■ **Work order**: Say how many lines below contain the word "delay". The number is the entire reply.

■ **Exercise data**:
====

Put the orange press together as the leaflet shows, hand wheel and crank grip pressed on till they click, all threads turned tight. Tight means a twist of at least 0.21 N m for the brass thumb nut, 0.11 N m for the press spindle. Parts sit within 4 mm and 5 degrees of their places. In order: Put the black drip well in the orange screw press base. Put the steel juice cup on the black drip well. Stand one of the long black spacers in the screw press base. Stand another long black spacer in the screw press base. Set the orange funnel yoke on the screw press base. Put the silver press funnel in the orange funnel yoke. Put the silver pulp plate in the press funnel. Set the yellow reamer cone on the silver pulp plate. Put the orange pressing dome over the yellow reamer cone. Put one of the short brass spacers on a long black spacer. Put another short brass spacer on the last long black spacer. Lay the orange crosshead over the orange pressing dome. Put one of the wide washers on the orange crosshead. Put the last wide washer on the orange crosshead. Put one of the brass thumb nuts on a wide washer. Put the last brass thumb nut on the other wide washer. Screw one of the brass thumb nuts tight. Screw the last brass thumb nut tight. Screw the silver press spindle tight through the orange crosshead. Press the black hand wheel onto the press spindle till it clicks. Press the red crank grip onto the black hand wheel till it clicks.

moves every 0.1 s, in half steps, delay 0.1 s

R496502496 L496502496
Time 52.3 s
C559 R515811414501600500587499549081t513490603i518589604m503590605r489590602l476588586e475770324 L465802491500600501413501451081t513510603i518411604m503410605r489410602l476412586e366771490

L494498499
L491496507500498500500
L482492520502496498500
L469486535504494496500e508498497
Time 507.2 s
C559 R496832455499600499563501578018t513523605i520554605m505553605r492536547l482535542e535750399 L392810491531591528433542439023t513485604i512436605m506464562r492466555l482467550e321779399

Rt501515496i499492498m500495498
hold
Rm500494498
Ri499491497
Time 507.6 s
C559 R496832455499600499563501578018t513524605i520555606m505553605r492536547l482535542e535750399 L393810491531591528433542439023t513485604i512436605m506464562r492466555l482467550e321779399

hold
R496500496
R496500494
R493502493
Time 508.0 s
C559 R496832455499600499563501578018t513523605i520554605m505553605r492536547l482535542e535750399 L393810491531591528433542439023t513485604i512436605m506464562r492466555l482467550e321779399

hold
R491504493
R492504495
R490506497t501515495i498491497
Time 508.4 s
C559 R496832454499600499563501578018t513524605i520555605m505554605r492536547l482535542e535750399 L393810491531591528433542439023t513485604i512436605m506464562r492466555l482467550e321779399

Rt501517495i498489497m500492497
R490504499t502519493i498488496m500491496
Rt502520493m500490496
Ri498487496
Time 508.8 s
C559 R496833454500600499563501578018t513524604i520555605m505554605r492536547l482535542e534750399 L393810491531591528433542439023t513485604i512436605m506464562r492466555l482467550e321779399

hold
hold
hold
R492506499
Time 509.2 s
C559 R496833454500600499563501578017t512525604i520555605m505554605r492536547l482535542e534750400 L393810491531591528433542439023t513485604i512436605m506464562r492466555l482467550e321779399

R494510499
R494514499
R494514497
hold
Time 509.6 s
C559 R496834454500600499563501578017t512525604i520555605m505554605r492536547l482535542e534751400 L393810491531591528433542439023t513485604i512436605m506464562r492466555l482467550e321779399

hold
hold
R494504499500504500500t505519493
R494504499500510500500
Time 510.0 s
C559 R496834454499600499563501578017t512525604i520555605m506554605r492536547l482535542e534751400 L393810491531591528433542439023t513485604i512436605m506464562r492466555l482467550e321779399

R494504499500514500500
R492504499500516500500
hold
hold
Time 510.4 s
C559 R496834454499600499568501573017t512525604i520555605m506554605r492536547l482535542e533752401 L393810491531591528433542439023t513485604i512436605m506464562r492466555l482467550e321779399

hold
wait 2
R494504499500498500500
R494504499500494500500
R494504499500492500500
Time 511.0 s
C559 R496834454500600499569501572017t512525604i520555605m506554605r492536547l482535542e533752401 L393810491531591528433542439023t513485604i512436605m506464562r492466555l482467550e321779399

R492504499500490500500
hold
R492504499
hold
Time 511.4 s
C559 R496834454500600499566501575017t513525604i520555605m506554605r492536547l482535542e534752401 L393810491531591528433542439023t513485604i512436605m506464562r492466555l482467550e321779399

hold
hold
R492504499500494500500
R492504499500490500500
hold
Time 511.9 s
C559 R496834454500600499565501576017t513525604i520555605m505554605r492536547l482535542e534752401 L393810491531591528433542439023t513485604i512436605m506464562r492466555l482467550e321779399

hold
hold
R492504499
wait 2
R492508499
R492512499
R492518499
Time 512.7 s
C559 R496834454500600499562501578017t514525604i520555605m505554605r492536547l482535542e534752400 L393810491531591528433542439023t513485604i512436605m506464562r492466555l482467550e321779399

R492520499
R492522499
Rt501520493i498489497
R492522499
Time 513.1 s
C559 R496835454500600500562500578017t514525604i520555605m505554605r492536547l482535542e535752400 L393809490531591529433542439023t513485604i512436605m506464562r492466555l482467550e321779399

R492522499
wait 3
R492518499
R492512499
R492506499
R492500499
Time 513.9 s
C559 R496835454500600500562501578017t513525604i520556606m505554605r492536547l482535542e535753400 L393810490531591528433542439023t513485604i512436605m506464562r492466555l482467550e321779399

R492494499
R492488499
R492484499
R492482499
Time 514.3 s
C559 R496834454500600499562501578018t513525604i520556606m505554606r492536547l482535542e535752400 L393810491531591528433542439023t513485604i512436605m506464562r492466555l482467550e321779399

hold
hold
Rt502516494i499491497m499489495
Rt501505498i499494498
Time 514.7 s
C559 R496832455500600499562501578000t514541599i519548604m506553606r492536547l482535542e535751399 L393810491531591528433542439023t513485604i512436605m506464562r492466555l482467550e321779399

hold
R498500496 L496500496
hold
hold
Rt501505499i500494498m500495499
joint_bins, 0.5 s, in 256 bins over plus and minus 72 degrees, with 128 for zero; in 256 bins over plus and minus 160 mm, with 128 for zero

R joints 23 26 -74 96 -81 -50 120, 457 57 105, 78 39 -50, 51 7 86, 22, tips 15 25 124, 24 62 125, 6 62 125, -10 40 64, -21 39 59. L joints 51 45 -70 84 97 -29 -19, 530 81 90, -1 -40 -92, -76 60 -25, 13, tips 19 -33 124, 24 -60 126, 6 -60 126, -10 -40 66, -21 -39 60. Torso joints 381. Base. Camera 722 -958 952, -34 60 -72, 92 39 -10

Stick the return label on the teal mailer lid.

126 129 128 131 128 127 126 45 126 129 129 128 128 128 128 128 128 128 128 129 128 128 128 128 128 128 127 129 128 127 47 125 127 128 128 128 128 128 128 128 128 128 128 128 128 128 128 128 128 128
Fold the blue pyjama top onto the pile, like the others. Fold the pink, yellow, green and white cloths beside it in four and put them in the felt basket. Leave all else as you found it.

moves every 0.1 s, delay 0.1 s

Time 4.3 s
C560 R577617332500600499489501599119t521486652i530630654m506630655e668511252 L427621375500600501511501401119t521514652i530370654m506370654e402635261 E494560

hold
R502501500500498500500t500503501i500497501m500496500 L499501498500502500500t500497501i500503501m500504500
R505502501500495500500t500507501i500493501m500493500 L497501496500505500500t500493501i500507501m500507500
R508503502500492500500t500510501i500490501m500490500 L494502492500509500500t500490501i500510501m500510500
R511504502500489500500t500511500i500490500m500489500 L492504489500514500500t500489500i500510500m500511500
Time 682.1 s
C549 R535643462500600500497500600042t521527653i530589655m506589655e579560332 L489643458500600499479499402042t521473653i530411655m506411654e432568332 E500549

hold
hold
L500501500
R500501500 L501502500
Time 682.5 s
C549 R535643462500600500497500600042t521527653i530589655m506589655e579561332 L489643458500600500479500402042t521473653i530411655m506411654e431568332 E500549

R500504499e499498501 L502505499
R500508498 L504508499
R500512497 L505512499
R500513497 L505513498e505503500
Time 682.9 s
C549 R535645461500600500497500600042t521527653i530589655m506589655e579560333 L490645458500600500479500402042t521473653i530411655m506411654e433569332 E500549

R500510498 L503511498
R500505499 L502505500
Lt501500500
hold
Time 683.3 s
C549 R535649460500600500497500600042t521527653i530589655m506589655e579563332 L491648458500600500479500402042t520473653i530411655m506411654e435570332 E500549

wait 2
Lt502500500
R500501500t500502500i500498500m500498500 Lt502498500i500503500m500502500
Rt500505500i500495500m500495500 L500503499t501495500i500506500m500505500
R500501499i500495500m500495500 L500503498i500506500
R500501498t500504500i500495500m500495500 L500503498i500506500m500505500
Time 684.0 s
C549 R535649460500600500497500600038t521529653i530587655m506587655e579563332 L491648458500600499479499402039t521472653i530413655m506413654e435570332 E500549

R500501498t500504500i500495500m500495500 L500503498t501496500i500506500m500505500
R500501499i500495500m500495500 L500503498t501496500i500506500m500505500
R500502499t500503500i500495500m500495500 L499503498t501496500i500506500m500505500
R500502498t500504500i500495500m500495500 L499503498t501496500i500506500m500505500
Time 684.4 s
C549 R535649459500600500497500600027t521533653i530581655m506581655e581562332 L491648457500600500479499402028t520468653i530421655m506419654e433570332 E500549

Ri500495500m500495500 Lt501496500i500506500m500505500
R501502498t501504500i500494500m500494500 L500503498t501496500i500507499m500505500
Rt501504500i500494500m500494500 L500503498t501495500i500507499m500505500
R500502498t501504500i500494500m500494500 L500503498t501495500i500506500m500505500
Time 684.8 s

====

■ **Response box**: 2